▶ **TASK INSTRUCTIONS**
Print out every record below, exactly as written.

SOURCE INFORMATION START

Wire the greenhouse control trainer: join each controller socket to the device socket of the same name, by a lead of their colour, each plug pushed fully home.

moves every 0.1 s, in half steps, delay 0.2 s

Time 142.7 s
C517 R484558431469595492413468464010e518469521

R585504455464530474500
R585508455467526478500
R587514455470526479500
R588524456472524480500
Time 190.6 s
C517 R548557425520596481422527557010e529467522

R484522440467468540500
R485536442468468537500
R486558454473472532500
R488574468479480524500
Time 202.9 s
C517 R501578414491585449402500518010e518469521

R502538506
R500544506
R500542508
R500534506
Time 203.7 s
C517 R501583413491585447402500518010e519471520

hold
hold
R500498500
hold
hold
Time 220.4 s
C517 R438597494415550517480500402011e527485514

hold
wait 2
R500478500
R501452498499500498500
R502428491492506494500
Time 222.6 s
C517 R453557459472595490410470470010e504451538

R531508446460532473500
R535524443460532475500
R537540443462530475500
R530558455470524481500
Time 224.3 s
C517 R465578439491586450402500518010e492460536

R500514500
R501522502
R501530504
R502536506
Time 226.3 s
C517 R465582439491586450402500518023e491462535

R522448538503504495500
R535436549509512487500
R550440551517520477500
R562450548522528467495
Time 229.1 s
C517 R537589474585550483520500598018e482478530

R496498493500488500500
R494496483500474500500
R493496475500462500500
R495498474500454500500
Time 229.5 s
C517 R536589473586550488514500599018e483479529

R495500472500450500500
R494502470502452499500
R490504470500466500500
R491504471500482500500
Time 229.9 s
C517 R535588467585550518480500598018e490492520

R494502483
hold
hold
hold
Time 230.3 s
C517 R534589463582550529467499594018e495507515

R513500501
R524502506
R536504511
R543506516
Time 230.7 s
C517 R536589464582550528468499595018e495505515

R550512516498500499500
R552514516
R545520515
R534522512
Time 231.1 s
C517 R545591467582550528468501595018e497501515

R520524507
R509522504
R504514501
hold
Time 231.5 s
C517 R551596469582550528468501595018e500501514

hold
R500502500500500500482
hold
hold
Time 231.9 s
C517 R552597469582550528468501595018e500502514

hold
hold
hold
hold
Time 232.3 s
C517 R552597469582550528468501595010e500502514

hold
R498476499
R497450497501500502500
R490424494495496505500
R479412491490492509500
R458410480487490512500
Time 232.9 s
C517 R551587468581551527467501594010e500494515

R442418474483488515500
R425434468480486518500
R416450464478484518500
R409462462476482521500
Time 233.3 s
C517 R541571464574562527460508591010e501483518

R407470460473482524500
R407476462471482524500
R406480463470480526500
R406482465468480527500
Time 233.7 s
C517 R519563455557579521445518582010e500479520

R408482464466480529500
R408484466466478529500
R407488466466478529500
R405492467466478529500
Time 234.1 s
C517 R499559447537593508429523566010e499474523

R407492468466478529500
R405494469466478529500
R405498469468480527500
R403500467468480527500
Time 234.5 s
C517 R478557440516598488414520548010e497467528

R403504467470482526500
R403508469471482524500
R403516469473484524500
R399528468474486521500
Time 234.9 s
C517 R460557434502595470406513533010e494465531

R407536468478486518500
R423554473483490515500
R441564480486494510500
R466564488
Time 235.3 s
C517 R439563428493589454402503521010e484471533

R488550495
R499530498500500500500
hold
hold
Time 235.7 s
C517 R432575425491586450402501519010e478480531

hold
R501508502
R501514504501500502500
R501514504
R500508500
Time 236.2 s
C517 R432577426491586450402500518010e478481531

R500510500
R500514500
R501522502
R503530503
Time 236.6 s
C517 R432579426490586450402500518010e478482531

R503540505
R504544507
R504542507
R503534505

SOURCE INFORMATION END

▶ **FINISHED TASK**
Wire the greenhouse control trainer: join each controller socket to the device socket of the same name, by a lead of their colour, each plug pushed fully home.

moves every 0.1 s, in half steps, delay 0.2 s

Time 142.7 s
C517 R484558431469595492413468464010e518469521

R585504455464530474500
R585508455467526478500
R587514455470526479500
R588524456472524480500
Time 190.6 s
C517 R548557425520596481422527557010e529467522

R484522440467468540500
R485536442468468537500
R486558454473472532500
R488574468479480524500
Time 202.9 s
C517 R501578414491585449402500518010e518469521

R502538506
R500544506
R500542508
R500534506
Time 203.7 s
C517 R501583413491585447402500518010e519471520

hold
hold
R500498500
hold
hold
Time 220.4 s
C517 R438597494415550517480500402011e527485514

hold
wait 2
R500478500
R501452498499500498500
R502428491492506494500
Time 222.6 s
C517 R453557459472595490410470470010e504451538

R531508446460532473500
R535524443460532475500
R537540443462530475500
R530558455470524481500
Time 224.3 s
C517 R465578439491586450402500518010e492460536

R500514500
R501522502
R501530504
R502536506
Time 226.3 s
C517 R465582439491586450402500518023e491462535

R522448538503504495500
R535436549509512487500
R550440551517520477500
R562450548522528467495
Time 229.1 s
C517 R537589474585550483520500598018e482478530

R496498493500488500500
R494496483500474500500
R493496475500462500500
R495498474500454500500
Time 229.5 s
C517 R536589473586550488514500599018e483479529

R495500472500450500500
R494502470502452499500
R490504470500466500500
R491504471500482500500
Time 229.9 s
C517 R535588467585550518480500598018e490492520

R494502483
hold
hold
hold
Time 230.3 s
C517 R534589463582550529467499594018e495507515

R513500501
R524502506
R536504511
R543506516
Time 230.7 s
C517 R536589464582550528468499595018e495505515

R550512516498500499500
R552514516
R545520515
R534522512
Time 231.1 s
C517 R545591467582550528468501595018e497501515

R520524507
R509522504
R504514501
hold
Time 231.5 s
C517 R551596469582550528468501595018e500501514

hold
R500502500500500500482
hold
hold
Time 231.9 s
C517 R552597469582550528468501595018e500502514

hold
hold
hold
hold
Time 232.3 s
C517 R552597469582550528468501595010e500502514

hold
R498476499
R497450497501500502500
R490424494495496505500
R479412491490492509500
R458410480487490512500
Time 232.9 s
C517 R551587468581551527467501594010e500494515

R442418474483488515500
R425434468480486518500
R416450464478484518500
R409462462476482521500
Time 233.3 s
C517 R541571464574562527460508591010e501483518

R407470460473482524500
R407476462471482524500
R406480463470480526500
R406482465468480527500
Time 233.7 s
C517 R519563455557579521445518582010e500479520

R408482464466480529500
R408484466466478529500
R407488466466478529500
R405492467466478529500
Time 234.1 s
C517 R499559447537593508429523566010e499474523

R407492468466478529500
R405494469466478529500
R405498469468480527500
R403500467468480527500
Time 234.5 s
C517 R478557440516598488414520548010e497467528

R403504467470482526500
R403508469471482524500
R403516469473484524500
R399528468474486521500
Time 234.9 s
C517 R460557434502595470406513533010e494465531

R407536468478486518500
R423554473483490515500
R441564480486494510500
R466564488
Time 235.3 s
C517 R439563428493589454402503521010e484471533

R488550495
R499530498500500500500
hold
hold
Time 235.7 s
C517 R432575425491586450402501519010e478480531

hold
R501508502
R501514504501500502500
R501514504
R500508500
Time 236.2 s
C517 R432577426491586450402500518010e478481531

R500510500
R500514500
R501522502
R503530503
Time 236.6 s
C517 R432579426490586450402500518010e478482531

R503540505
R504544507
R504542507
R503534505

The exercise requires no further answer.